Christian desvió la mirada.

—La recompensa que deseo no puedes concedérmela tú.

Ashran se volvió para mirarlo fijamente.

—No fuiste creado para amar, Kirtash.

—No —concedió el muchacho—. Me creaste para odiar, para destruir, para matar. Nunca me he rebelado contra ello. Es parte de mí, sabes que lo acepto. Pero, además de todo eso, el caso es que amo, padre. Esta humanidad que me permitió llegar al otro mundo, que me llevó hasta la Resistencia, tiene en mí otros efectos secundarios. Acabé con la vida del dragón, eso es cierto. Terminé haciendo lo que tú querías que hiciera. Pero jamás conseguirás que mate al unicornio. Moriré defendiéndola, si es preciso.

—Qué pérdida tan absurda sería. No, Kirtash, te lo dije una vez, y lo reitero: no tengo nada en contra de esa joven, ya no. Ahora que el dragón ha caído, la muerte del unicornio ya no es necesaria. Y cumpliré mi parte del trato: me encargaré de que nadie le haga daño, si es lo que deseas. También puedo conseguir que regrese a ti...

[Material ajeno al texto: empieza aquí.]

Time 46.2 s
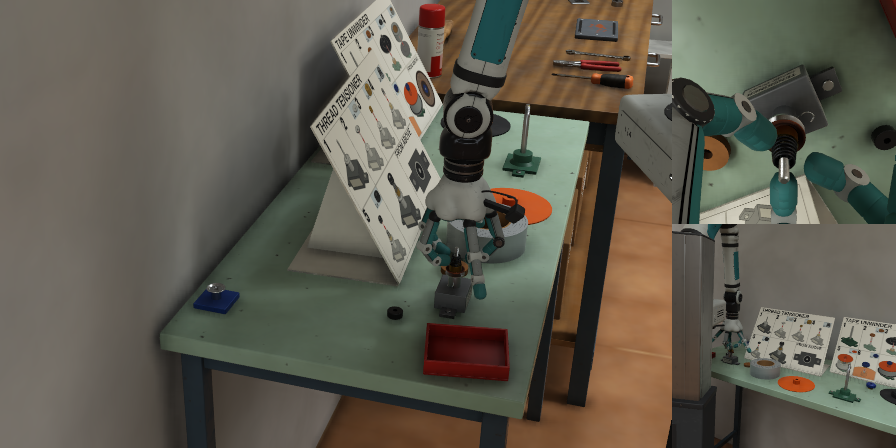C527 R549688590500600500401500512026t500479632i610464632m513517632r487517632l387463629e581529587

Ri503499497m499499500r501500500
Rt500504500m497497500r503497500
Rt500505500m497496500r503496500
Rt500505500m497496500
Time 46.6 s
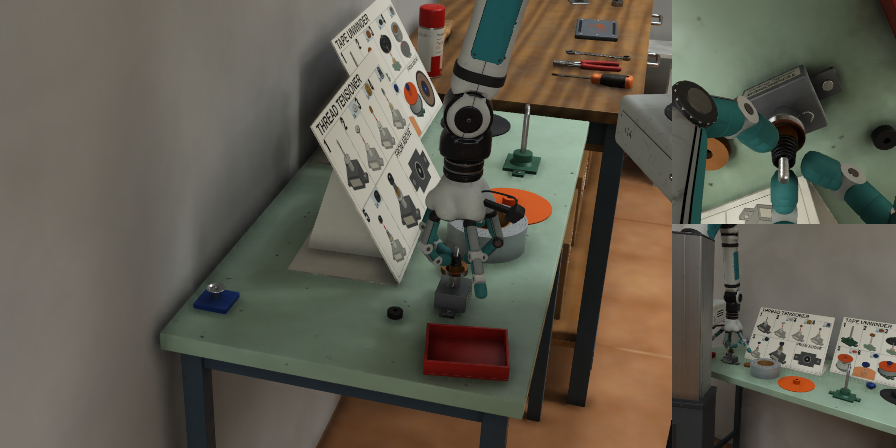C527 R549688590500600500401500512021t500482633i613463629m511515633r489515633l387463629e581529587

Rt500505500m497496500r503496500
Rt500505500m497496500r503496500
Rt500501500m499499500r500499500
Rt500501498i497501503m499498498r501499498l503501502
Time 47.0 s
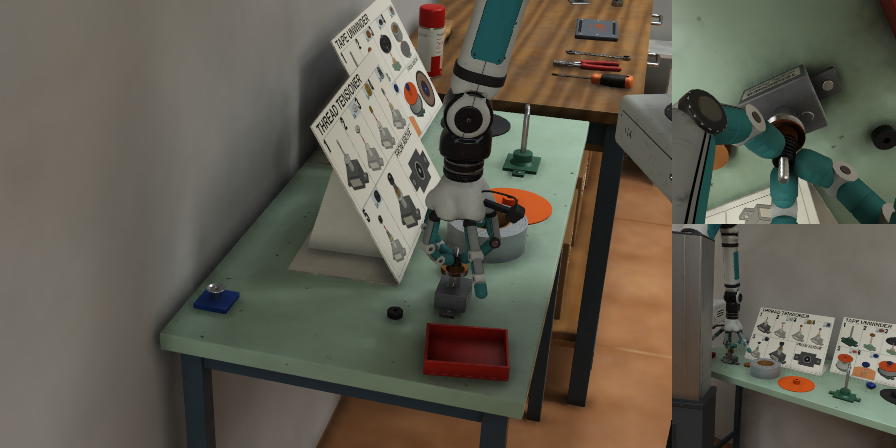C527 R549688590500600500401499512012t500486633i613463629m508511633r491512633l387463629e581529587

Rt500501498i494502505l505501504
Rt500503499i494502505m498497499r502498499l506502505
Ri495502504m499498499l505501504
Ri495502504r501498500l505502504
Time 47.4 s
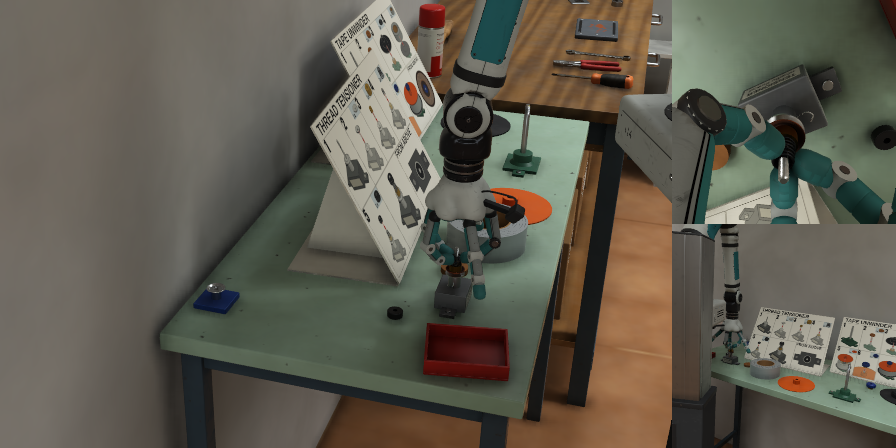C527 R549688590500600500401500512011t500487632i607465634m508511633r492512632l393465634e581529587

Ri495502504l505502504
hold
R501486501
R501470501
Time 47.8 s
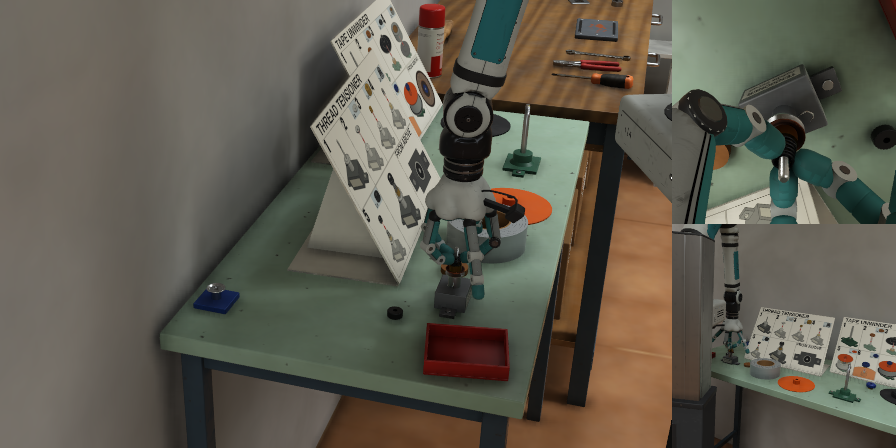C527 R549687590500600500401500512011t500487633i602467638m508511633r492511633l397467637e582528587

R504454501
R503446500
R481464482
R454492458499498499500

—... para matarme —apostilló Christian en voz baja. Ashran alzó una ceja.

—¿De veras lo crees? Si te mata, Kirtash, si acaba con tu vida, estará asesinándose a sí misma. Es el último unicornio que queda en el mundo. También ella, como híbrido, fue creada para llevar a cabo una misión. Ahora que la profecía no puede cumplirse, su vida ya no tiene ningún sentido. Te necesita, porque eres el único que puede darle un nuevo significado a su existencia, el único que puede crear un futuro para ella.

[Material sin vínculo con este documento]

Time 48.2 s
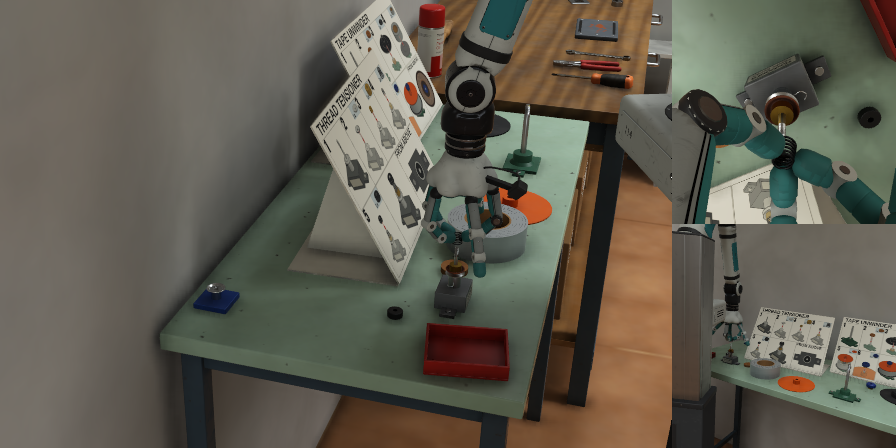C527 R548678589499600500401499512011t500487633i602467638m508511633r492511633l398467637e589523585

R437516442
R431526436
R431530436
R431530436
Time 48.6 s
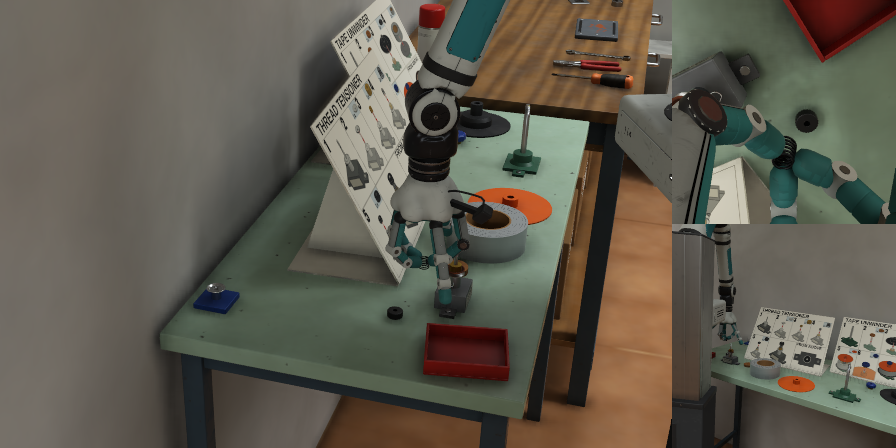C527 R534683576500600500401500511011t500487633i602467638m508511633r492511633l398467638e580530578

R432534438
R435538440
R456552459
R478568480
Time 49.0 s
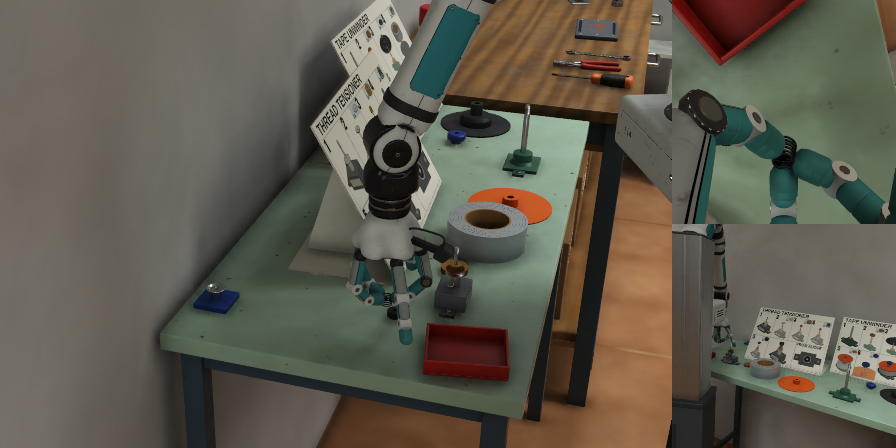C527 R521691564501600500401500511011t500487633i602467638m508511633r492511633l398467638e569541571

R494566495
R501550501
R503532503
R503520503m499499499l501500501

—Nunca quise hacerle daño —susurró Christian.

—Pero era necesario. Eres un shek, hijo, sabes lo importante que era para vosotros acabar con todos los dragones del mundo. Por mucho que te duela, lo entiendes.

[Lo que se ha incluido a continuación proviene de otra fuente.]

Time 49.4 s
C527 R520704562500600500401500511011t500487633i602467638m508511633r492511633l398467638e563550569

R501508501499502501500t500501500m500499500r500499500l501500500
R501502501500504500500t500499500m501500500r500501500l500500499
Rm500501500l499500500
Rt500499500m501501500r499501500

—Sí, lo entiendo. Pero si está en nuestra naturaleza odiar a los dragones... ¿qué sentido tiene que ellos ya no existan? Ashran le dirigió una mirada inquisitiva.

—Eres un muchacho extraño, Kirtash.

—Soy único en el mundo —sonrió él, con suavidad.

—Pese a ello... ¿no te alegras de estar nuevamente en casa? —Christian tardó un poco en responder.

—Sí —dijo por fin—. Sí, es verdad. Me alegro de estar en casa. Pero cerró los ojos un momento y sintió, de nuevo, el dolor de Victoria. Porque, a pesar de que habían pasado varios días desde la muerte de Jack, ella todavía llevaba puesto el Ojo de la Serpiente, aquel anillo que la unía a Christian. El joven no podía dejar de preguntarse por qué.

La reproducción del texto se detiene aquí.